[MO] Residue at ∞ and ∑(-1)^n x^(2^(2^n))

[Caleb]

I agree with james.

The residue at oo is linked to those at 0.

However in case our function is more complicated or we do not have a reflection formula ...
Im not sure.

Maybe something like

f(x) + h(f(1/x)) = g(x)

Can be used and considered a reflection kinda.

regards

tommy1729

Hey, Tommy;

I sent Caleb the PDF, not you yet; but "reflection formula" is more a term I'm using loosely. It's not literally \(f(x) = f(1/x)\) or something like this. It's more so we can use \(f(x)\) to construct \(f(1/x)\) and vice versa. Which is why I refer to it as a reflection formula. Essentially; we can reconstruct \(f(x)\) about \(x =0\) using the taylor coefficients of \(f(x)\) about \(x =\infty\)--I just like using "reflection formula" as a term; because it relates to Lambert series; and generalizes the simple reflection formula you see. I'm not actually just saying \(f(1/x) = h(f(x))\) or something!

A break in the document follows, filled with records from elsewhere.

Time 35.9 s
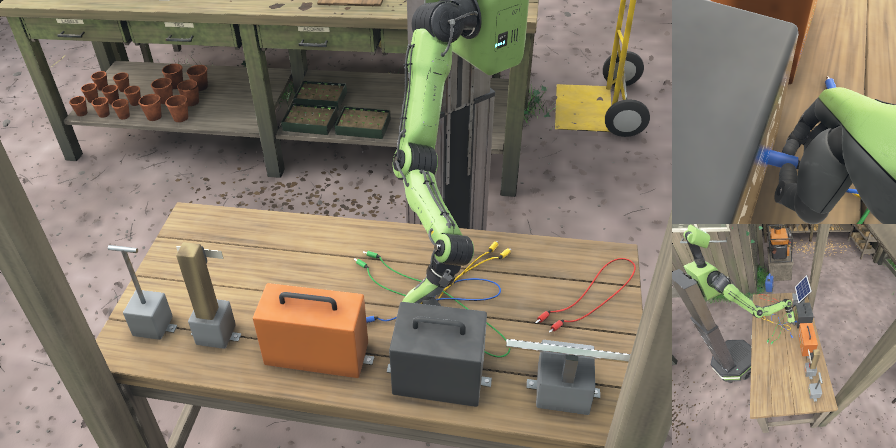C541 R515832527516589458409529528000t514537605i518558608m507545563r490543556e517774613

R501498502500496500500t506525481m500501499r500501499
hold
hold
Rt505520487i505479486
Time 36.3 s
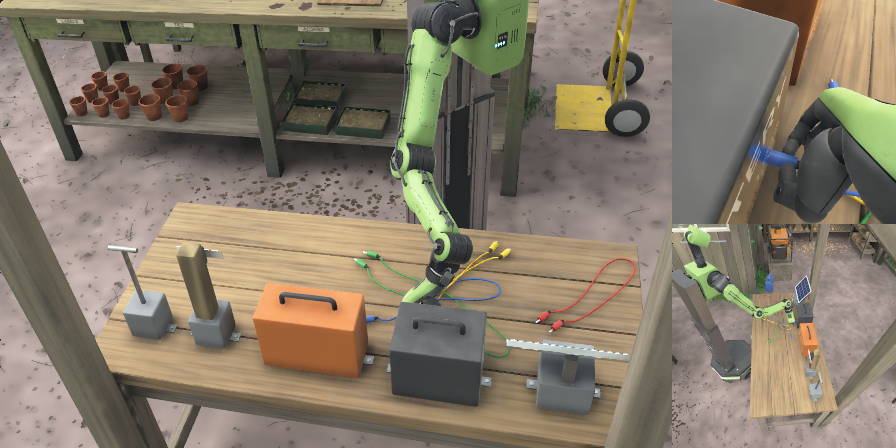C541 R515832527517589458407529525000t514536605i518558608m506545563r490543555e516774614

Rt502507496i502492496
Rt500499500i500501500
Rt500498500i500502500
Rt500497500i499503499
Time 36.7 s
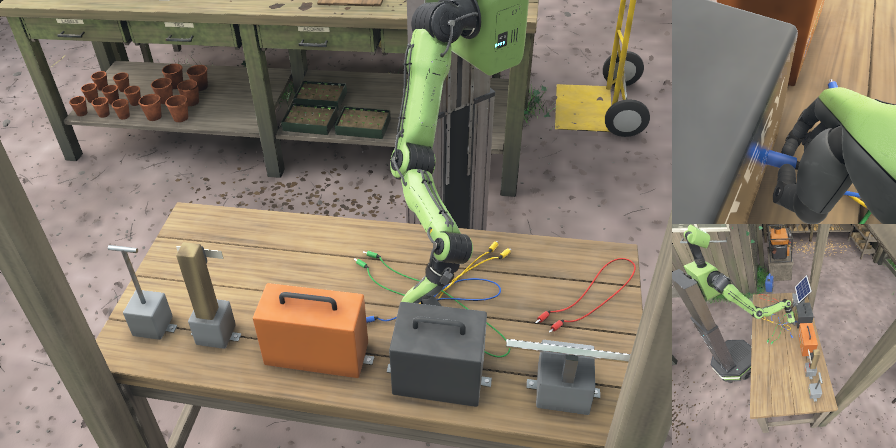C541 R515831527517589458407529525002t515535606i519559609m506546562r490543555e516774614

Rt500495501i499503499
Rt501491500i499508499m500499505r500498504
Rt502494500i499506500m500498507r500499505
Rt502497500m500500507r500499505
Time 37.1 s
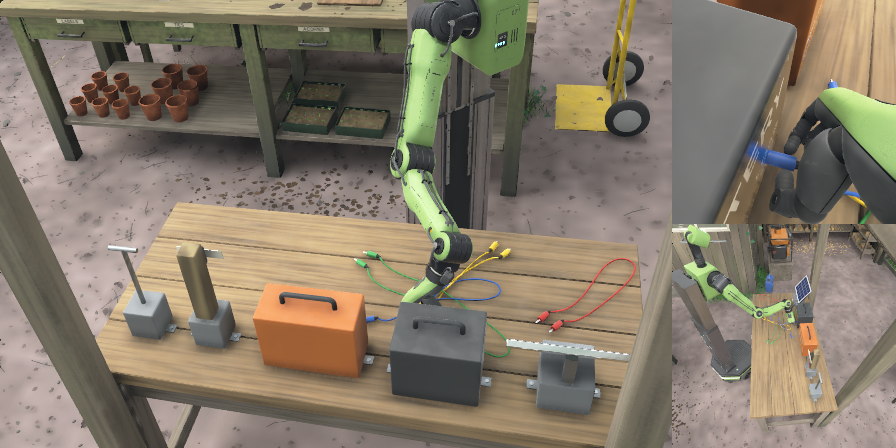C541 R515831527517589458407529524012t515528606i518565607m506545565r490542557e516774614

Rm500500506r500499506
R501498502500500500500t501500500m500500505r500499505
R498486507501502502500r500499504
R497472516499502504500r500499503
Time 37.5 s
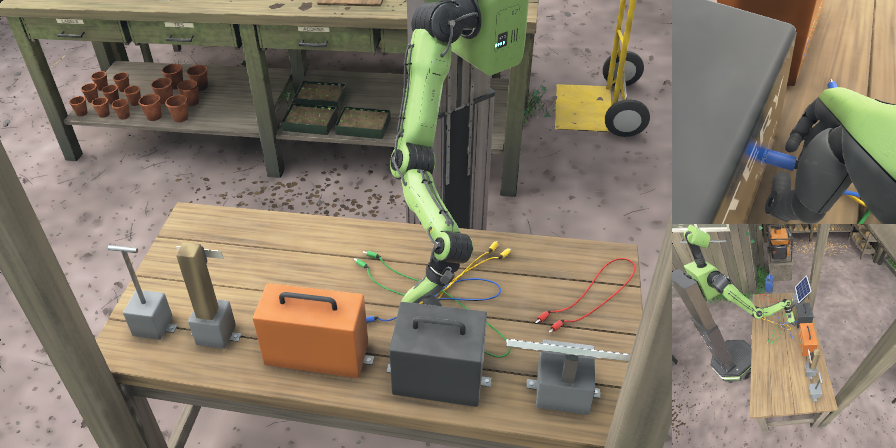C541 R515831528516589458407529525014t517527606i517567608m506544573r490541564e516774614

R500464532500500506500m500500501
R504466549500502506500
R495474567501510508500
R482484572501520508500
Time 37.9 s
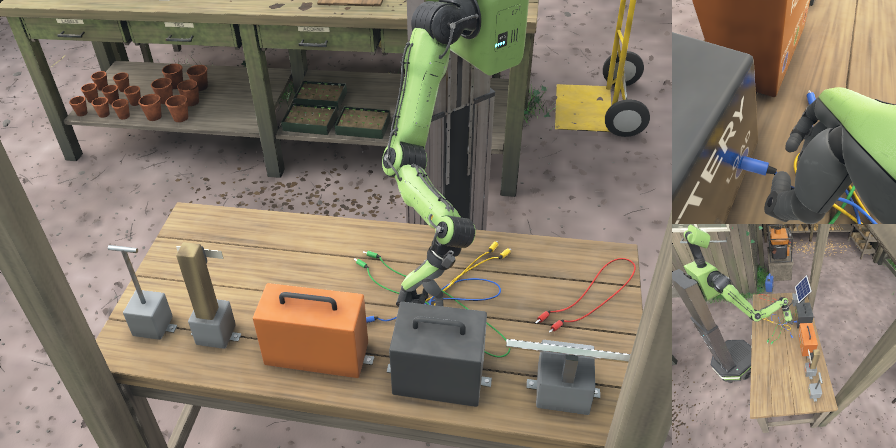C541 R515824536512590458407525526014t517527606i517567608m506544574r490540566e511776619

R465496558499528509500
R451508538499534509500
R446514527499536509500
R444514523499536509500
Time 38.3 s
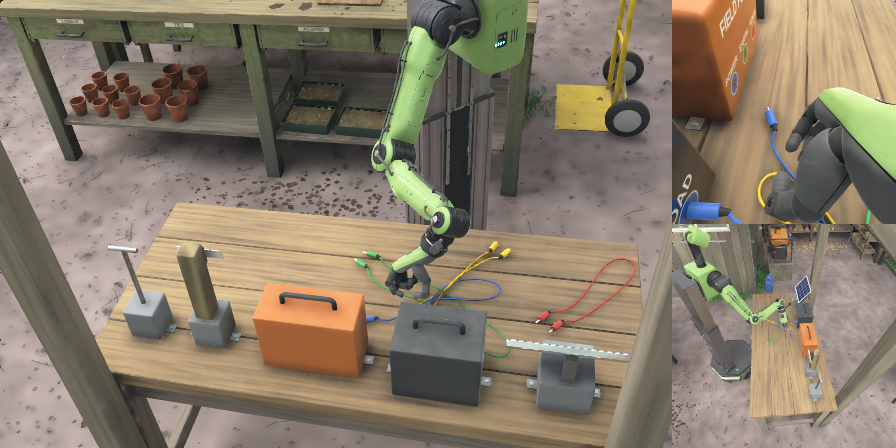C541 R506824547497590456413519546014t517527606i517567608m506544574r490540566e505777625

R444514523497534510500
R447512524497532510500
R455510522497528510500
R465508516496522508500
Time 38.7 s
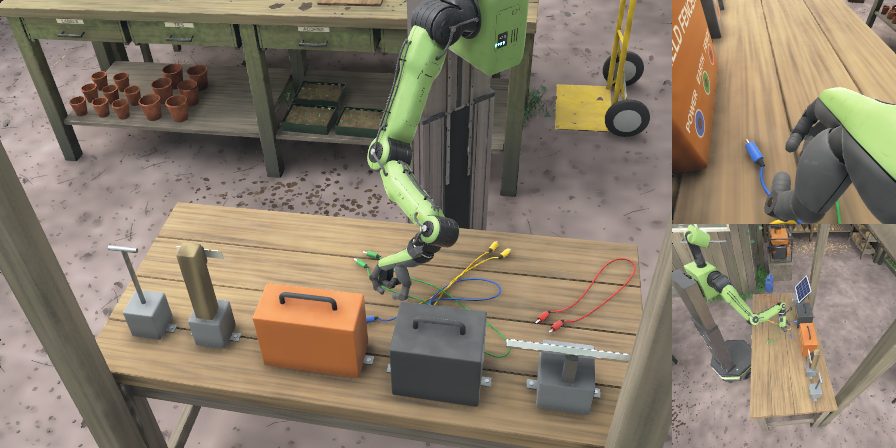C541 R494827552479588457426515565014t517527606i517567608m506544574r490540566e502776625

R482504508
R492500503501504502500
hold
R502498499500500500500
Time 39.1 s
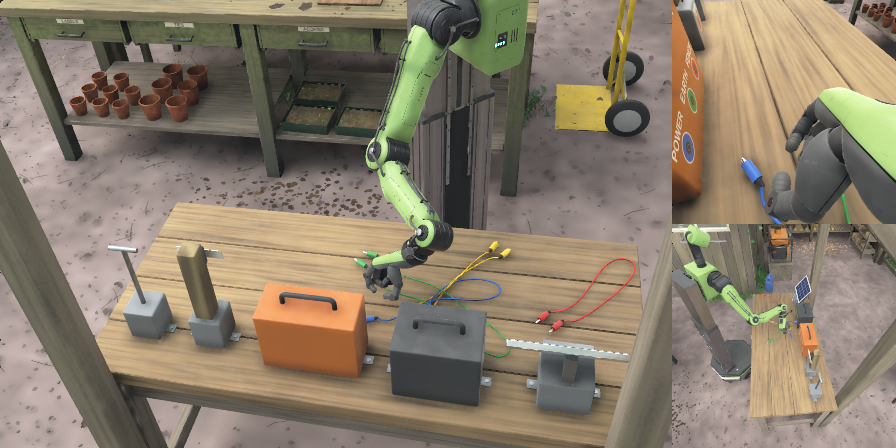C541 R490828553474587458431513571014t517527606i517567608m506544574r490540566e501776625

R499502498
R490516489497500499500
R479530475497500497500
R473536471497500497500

I haven't read all the way through the paper yet, but I'm guessing that the type of residues I'm considering here aren't quite covered under the cased you consider. These aren't your usual residue at ∞, they are more like parts or sections of a residue. Here's what it looks like if you map from z -> 1/z, so that the residues at ∞ get moved to zero. Here, for example, is what a countour looks like that picks up the residue
   
You can't use any simple for the the Cauchy integral formula here, because you can't close the contour. Its a bit interesting, because your integrating over a function that is analytic inside the whole region, except on only a single point at 0, and there's no way around that point, i.e. every contour needs to include 0 to be closed and integrate over the right region.